How could she obtain his forgiveness? That she had to have, or her shame would be unbearable.

  Varthlokkur drew her to him again, offering comfort. This time she entered his arms, drawing support from his embrace.

  “So. Even death does not end high treachery.”

  Nepanthe and Varthlokkur jerked apart. Mocker faced them, hands on hips, lips snarled back over clenched teeth. His dark face had grown darker with rage. He had arisen suddenly, had assessed his situation, and apparently had accepted his own destruction.

  Nepanthe forgot her death-terror as shame, and fear of and for her husband engulfed her.

  “What is trouble?” Mocker asked. “Would simpleton self, being noted fool, easily manipulated by adulteress wife, harm single hair on head of same? Woe! Am stricken to depth of depthless cretinic soul by very thought.”

  His remarks only made Nepanthe feel all the more the harlot.

  “Who did the killing?” Varthlokkur demanded. “It was a matter of destiny,” he tried to explain.

  Mocker wouldn’t listen. Nepanthe suspected that, though intellectually aware, he hadn’t yet made an emotional accommodation to the despair of his situation, that the full, absolute truth hadn’t yet dawned on him.

  Humming, an elderly man, bent as if by the burden of millennia, entered the room.

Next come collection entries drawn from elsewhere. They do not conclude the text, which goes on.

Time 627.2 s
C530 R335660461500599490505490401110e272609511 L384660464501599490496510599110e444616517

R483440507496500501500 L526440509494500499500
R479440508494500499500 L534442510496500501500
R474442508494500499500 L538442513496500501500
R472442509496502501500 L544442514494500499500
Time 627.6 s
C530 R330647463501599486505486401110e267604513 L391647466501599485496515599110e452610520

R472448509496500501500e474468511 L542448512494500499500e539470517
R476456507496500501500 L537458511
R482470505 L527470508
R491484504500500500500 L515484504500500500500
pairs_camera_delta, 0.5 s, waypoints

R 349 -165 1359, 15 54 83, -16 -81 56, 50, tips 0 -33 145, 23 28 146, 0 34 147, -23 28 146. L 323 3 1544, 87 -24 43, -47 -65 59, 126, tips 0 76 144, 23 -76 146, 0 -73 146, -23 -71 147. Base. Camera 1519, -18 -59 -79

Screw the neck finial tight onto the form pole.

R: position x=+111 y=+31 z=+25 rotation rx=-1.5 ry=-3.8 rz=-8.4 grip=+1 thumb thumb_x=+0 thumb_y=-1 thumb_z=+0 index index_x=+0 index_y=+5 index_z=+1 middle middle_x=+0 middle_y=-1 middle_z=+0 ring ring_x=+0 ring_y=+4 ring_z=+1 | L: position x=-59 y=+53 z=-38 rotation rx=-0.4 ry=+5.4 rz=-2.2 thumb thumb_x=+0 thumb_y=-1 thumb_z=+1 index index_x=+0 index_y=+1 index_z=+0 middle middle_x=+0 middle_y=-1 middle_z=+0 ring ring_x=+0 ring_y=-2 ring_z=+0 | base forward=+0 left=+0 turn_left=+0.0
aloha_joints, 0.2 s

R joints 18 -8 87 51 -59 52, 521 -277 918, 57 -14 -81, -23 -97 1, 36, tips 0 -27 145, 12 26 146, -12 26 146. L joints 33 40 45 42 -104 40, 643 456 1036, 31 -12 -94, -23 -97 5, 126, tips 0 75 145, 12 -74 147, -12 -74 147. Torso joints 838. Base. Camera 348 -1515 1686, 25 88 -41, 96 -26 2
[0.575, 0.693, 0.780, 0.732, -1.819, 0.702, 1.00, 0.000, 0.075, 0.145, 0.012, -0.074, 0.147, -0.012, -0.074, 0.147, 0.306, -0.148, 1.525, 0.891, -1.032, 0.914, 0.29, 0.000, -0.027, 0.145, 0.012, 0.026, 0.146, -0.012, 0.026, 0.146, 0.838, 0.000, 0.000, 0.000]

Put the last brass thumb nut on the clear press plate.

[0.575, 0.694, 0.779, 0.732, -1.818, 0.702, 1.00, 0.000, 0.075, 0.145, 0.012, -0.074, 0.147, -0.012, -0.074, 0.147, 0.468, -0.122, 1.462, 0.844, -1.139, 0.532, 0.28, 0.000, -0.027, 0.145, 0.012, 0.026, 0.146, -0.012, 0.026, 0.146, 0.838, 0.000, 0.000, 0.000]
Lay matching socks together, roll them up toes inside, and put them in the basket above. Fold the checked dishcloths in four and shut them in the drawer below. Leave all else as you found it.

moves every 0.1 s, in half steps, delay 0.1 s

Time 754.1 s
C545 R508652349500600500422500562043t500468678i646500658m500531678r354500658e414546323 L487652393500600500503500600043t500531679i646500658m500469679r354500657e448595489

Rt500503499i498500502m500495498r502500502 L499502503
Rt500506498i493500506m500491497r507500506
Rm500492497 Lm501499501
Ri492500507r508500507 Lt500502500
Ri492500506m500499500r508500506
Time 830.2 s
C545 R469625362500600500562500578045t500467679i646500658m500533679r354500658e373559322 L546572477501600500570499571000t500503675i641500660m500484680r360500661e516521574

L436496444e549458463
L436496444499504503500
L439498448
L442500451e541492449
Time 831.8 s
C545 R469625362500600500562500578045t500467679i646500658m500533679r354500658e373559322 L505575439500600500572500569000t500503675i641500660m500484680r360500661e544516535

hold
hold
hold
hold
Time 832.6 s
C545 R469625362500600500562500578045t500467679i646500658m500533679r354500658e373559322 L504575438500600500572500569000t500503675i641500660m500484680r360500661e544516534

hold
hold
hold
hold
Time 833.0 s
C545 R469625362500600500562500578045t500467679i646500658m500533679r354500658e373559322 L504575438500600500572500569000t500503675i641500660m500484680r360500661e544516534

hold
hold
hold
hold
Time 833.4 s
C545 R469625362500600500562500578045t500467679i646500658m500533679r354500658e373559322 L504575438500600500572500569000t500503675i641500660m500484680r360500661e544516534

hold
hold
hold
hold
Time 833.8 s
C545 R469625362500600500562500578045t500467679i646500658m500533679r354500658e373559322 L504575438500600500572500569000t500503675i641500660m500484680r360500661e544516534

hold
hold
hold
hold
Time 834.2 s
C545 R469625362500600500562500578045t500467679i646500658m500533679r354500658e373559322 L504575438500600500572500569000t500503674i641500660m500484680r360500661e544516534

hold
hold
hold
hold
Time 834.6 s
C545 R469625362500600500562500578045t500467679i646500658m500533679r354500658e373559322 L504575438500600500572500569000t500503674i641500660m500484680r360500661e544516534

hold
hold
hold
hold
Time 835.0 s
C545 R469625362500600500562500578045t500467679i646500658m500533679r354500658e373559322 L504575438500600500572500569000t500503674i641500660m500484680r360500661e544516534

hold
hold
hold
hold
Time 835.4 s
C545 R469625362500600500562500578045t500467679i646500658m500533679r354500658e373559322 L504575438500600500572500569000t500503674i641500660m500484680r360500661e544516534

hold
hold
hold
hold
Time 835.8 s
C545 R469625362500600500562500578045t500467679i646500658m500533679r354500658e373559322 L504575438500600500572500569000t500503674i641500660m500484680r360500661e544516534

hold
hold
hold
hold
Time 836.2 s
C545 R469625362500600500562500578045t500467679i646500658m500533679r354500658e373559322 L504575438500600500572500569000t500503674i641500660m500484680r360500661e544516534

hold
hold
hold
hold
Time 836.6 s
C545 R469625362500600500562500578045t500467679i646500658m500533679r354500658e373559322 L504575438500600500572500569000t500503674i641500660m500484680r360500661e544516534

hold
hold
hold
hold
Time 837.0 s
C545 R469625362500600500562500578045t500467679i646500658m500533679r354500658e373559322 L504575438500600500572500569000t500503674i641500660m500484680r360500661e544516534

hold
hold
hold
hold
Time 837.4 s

He skirted the invisible cage deftly, deposited a heavy bundle atop the table.

  An absolute silence descended upon the room.

  The easterners watched him hungrily, their eyes burning with the passion of wolves when catching sudden sight of unexpected, especially delicious prey. Both quickly babbled pleas for aid.

  The elderly visitor squinted, chuckled, glanced at the four corpses, nodded to himself, returned to his bundle.

  “The Star Rider,” Varthlokkur murmured. He was awed and surprised. “Of all people, why did

  he

  turn up here?”

  His question had occurred to everyone else. The easterners, having recognized the interloper, had fallen into a tense silence.